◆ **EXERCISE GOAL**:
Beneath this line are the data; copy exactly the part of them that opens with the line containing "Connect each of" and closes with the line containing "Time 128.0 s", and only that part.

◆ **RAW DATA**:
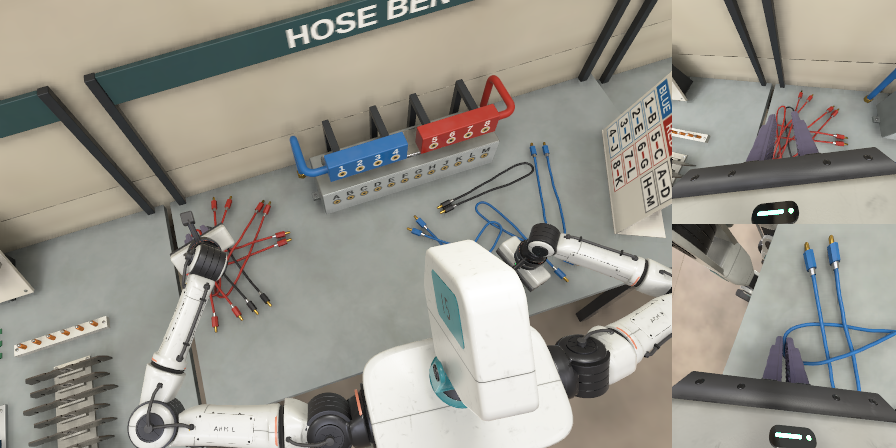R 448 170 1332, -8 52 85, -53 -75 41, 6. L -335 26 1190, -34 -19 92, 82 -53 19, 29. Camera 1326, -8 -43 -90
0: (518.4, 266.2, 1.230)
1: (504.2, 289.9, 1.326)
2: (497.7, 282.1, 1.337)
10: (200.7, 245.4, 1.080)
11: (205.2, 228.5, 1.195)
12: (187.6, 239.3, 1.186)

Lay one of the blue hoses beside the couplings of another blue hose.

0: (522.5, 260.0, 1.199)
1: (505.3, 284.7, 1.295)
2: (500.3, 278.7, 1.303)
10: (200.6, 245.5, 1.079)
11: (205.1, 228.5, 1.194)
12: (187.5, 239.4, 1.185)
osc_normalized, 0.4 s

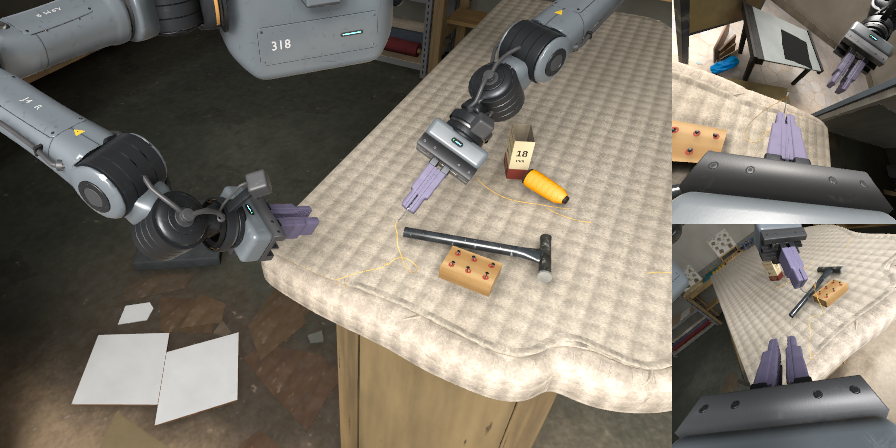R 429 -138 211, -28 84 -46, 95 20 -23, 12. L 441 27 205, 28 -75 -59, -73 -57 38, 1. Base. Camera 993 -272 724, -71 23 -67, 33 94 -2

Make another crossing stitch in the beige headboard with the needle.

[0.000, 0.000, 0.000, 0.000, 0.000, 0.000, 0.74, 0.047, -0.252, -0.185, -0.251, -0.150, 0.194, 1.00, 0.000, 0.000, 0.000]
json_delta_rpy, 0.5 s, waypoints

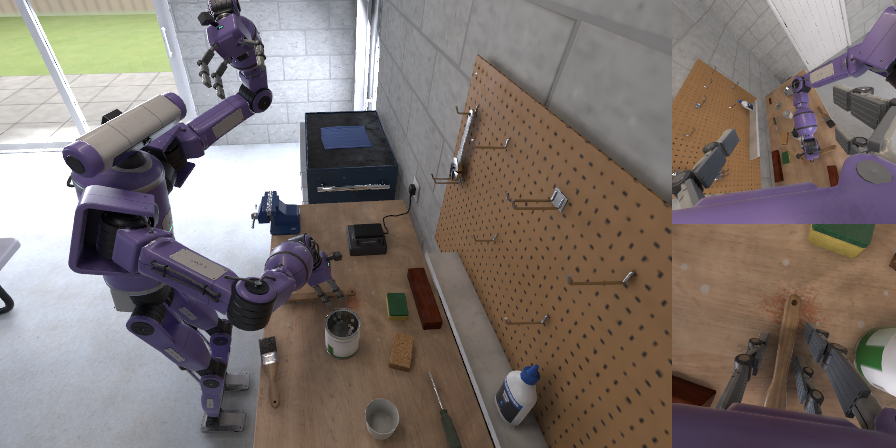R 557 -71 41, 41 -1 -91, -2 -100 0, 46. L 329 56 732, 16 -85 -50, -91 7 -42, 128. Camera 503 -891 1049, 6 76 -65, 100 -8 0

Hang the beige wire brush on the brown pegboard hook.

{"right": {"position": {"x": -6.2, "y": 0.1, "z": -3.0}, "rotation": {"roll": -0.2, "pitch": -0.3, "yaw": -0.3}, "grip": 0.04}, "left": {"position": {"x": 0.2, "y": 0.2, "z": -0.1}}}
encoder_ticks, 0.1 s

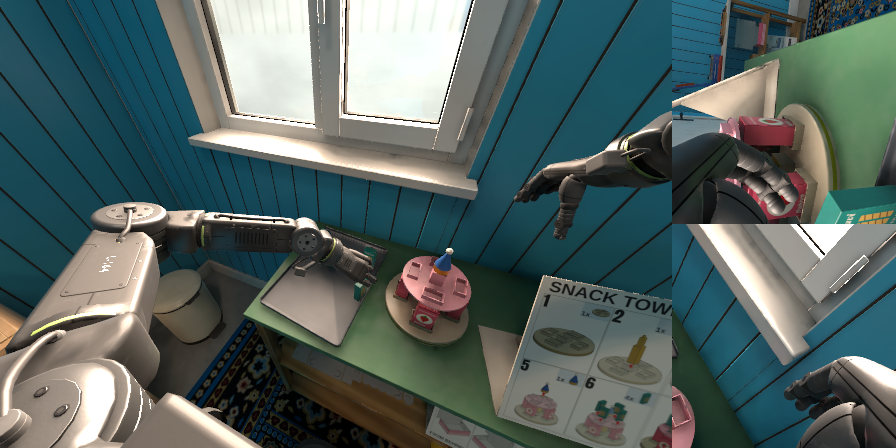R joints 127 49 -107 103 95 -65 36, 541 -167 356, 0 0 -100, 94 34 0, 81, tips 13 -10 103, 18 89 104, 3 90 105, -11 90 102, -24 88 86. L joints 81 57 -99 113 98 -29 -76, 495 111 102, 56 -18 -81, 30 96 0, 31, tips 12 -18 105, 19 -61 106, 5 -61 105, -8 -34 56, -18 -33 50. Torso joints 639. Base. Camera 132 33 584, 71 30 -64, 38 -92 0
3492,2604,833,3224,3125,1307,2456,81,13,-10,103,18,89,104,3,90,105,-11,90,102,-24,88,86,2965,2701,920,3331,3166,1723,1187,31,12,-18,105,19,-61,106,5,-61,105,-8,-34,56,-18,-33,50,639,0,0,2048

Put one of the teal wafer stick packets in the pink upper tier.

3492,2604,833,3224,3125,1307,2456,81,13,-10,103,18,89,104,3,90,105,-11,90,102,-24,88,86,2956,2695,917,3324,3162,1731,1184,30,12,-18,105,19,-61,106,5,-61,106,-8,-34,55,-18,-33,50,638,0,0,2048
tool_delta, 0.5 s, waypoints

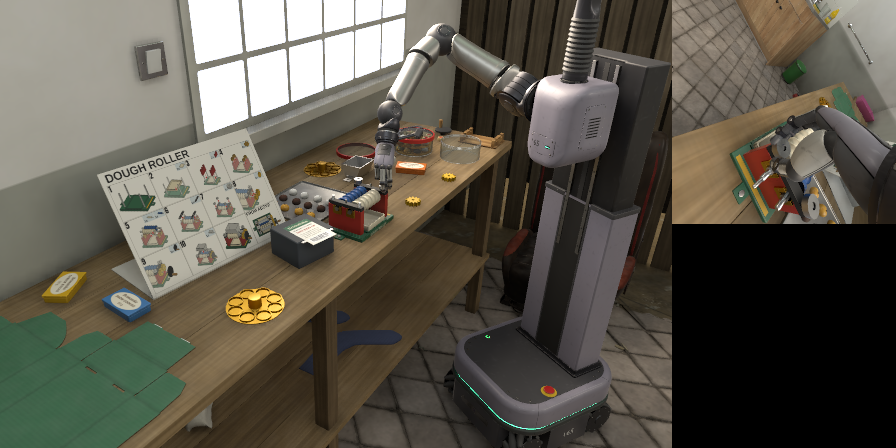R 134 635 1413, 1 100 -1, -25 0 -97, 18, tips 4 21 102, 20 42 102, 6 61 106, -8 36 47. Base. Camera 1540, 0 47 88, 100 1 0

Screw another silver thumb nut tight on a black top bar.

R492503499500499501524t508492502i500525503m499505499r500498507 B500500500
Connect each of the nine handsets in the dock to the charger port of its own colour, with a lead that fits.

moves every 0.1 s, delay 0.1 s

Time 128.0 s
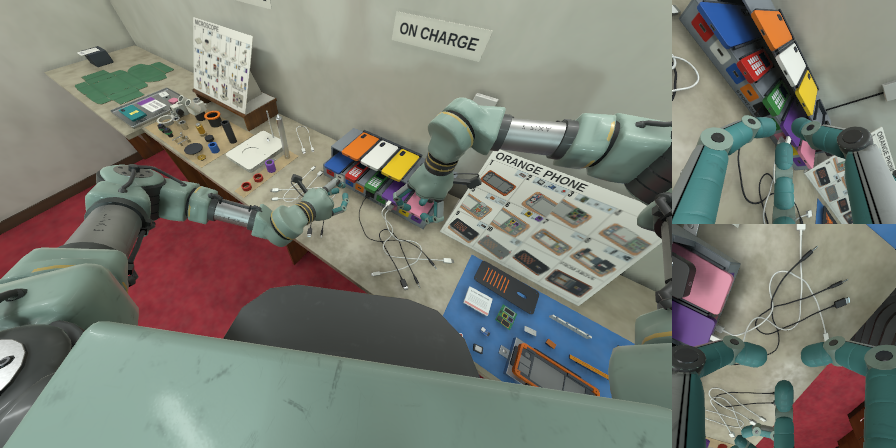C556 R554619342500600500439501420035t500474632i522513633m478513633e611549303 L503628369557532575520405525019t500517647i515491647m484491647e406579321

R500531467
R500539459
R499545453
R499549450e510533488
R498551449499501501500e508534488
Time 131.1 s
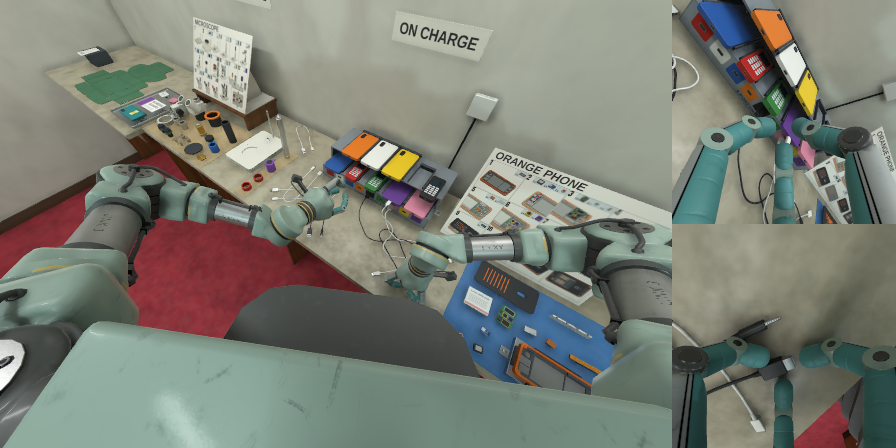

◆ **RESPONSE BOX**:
Connect each of the nine handsets in the dock to the charger port of its own colour, with a lead that fits.

moves every 0.1 s, delay 0.1 s

Time 128.0 s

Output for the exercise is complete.